Very soon we will be releasing a small business XLR8r with half the capacity (or less – TBD) for less than half the price.  But, again, you are right, for a customer looking to do only 100 users max, they will need to make a decision on whether they want to invest a premium for centralized, shared storage.   The other factor that would come into play is that even a 100 user VDI workloads can be so I/O intensive that this local model you propose would require local SSD drives in addition to the storage virtualization software in order to perform to end-user satisfaction, which can quickly drive the TCO over the cost of a WhipTail.

And remember, VDI can’t go down – and that (plus capacity utilization and easy of management) is/are the value of a SAN and/or NAS.

So, in conclusion, I concede that for the 100 VDI max environments, you’re on to something here, but as soon as that number grows to as low as 150 – 200, they are entering into the TCO of a WhipTail.

And for 1000+, forget about it!  Lol…  WhipTail appreciates your response and continued effort to help everyone think through the challenges of VDI.  We all share the goal of solving the puzzle to enable IT to provide this strategic tool to the business.

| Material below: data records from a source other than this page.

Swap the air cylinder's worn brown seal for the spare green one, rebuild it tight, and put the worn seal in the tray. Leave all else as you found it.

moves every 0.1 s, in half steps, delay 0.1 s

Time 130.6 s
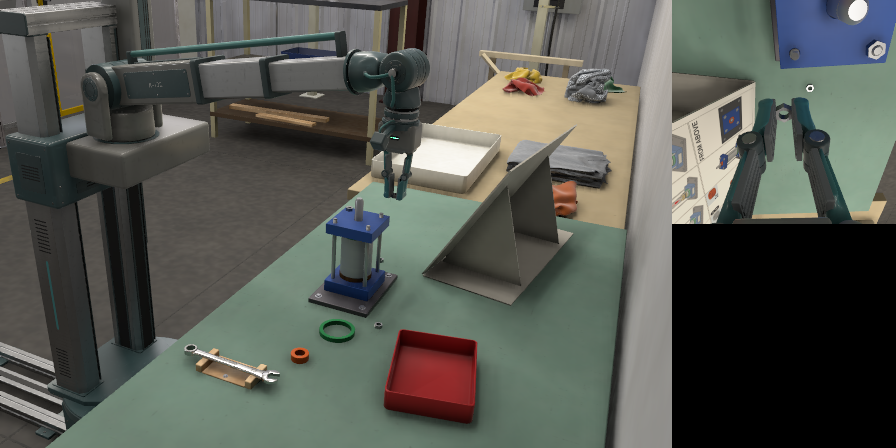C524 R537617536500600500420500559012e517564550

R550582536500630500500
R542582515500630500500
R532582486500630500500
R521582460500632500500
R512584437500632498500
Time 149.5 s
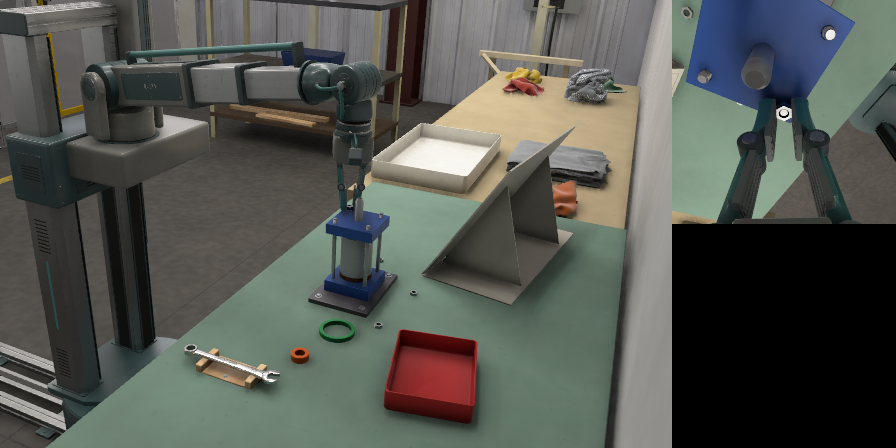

Expounding from Brian’s point regarding the sizing aspect – one example where I see this being a great fit is customer adoption Demo units.  In a scenario where you are trying to provide a large # of small (200 or less) to medium (500 or less) demo units for customers to test drive the technology initially.  This would drastically reduce your cost of building and shipping demo units to customers and once they are sold on the technology of VDI.  At this point, you have them sold on VDI as a technology and then I would presume to think you would determine the customer requirements the next 3 to 5 years and they might have a large EMC presence they wish to leverage from a shared services perspective in which case you might simply snap in to their existing fiber channel or if the intent is to meet a specific business need (which is generally the case with VDI) you might start with this option as your “economy” solution and then work your way up from there.  

I see this as an immediate opportunity to lower my cost on Demo units.

I do take issue with the product – and please don’t take this the wrong way, it is not my intent to cause debate but I feel it should be mentioned.  I was curious why they left Citrix XenServer or even the open source version of Xen off the list of hypervisors.  I’m wondering if there is a technical reason of interoperability or they just left it off.  I was just surprised to not see it listed being XenServer is the majority leader in the “cloud computing” space compared to VMWare and Hyper-V.  VMWare might be the leader in fortune 1000 companies from a server virtualization perspective but XenServer has earned its wings in the cloud computing space where it is utilized by some of the top cloud services providers in the world.

This is not an anti-VMWare/Hyper-V statement because I leverage all three.